The present disclosure claims priority to Chinese Patent Application No. 202410829240.6, filed on Jun. 25, 2024, which is hereby incorporated by reference in its entirety.

The present disclosure relates to a field of lithium-ion battery technology, and in particular to a positive electrode plate and a battery.

With the development of technology, lithium-ion batteries have been widely used in various electronic devices and electric vehicles because of their advantages of high energy density, long cycle life, and environmental protection. Among them, lithium iron phosphate, as a commonly used positive electrode material for lithium-ion batteries, has received widespread attention because of its characteristics of high safety, low cost, and environmental friendliness. However, lithium iron phosphate has a low electronic conductivity, which limits its application in lithium-ion batteries.

Objectives of the present disclosure are to overcome the above-mentioned problems existing in conventional technology, and to provide a positive electrode plate and a battery. By adjusting a ratio of a number of lithium iron phosphate to a number of conductive agent in the positive electrode plate within a specific range, it helps to form a good conductive network, reduce the internal resistance of the lithium-ion battery, and improve cycle performance and capacity retention rate of the battery.

Furthermore, by adjusting the ratio of the number of lithium iron phosphate to the number of conductive agent in the positive electrode plate within a specific range, it helps to improve the low-temperature cold start performance of the battery.

To achieve the above objectives, a first aspect of the present disclosure provides a positive electrode plate, where the positive electrode plate includes a positive active material and a conductive agent; the positive active material includes lithium iron phosphate; in the positive electrode plate, within a unit area of 1 μm×1 μm, a ratio of a number of lithium iron phosphate to a number of conductive agent is 1:(0.5-50).

A second aspect of the present disclosure provides a battery, where the battery includes the positive electrode plate according to the first aspect of the present disclosure.

The present disclosure has the following beneficial effects by adopting the above-mentioned technical solution.

Firstly, the positive electrode plate provided by the present disclosure can enhance a ionic conductivity of a battery system, reduce battery ion polarization, effectively improve a terminal voltage of the battery during low-temperature and high-rate discharge, and improve cold start performance.

Secondly, the positive electrode plate provided by the present disclosure can form a good conductive network, which helps to improve charge transfer efficiency, enhance the capacity performance of the battery, and achieve an improvement in the cycle performance of lithium ion.

Lastly, the battery provided by the present disclosure has a low internal resistance, reducing capacity loss, and improving capacity retention rate.

Herein, endpoints of ranges are disclosed and any values are not limited to precise ranges or values, and these ranges or values should be understood to include values close to them. For numerical ranges, between endpoint values of various ranges, between endpoint values of various ranges and individual point values, and between individual point values may be combined with each other to obtain one or more new numerical ranges, which should be regarded as specifically disclosed in this herein. In this herein, unless otherwise specified, data ranges all include endpoints.

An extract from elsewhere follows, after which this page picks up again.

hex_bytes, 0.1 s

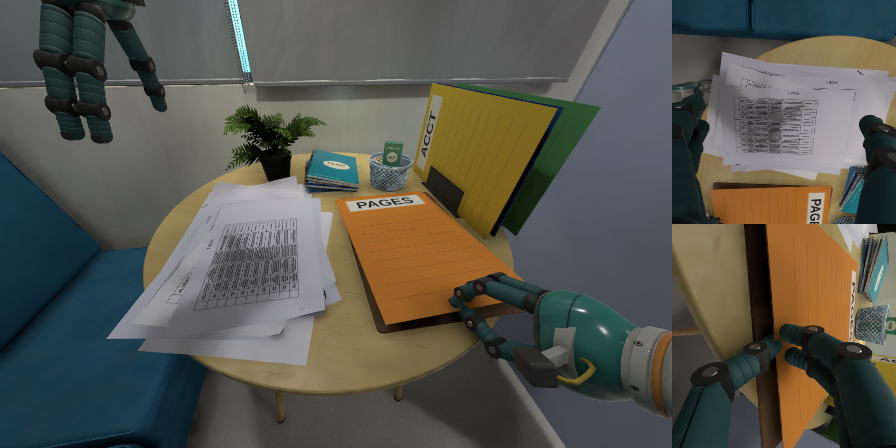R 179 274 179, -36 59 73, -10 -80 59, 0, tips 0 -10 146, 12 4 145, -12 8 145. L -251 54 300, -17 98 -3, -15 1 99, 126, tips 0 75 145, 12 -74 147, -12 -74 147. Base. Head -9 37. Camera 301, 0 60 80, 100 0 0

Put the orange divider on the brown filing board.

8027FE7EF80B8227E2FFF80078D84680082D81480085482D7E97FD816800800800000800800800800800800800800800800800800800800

Implementations of the present disclosure are described in detail below. It should be understood that the implementations described herein are intended for illustration and explanation only and are not intended to limit the present disclosure.

Unless otherwise defined, all scientific and technical terms used in the present disclosure have the same meaning as commonly understood by those skilled in conventional technology.

A first aspect of the present disclosure provides a positive electrode plate, where the positive electrode plate includes a positive active material and a conductive agent; the positive active material includes lithium iron phosphate; in the positive electrode plate, within a unit area of 1 μm×1 μm, a ratio of a number of lithium iron phosphate to a number of conductive agent is 1:(0.5-50).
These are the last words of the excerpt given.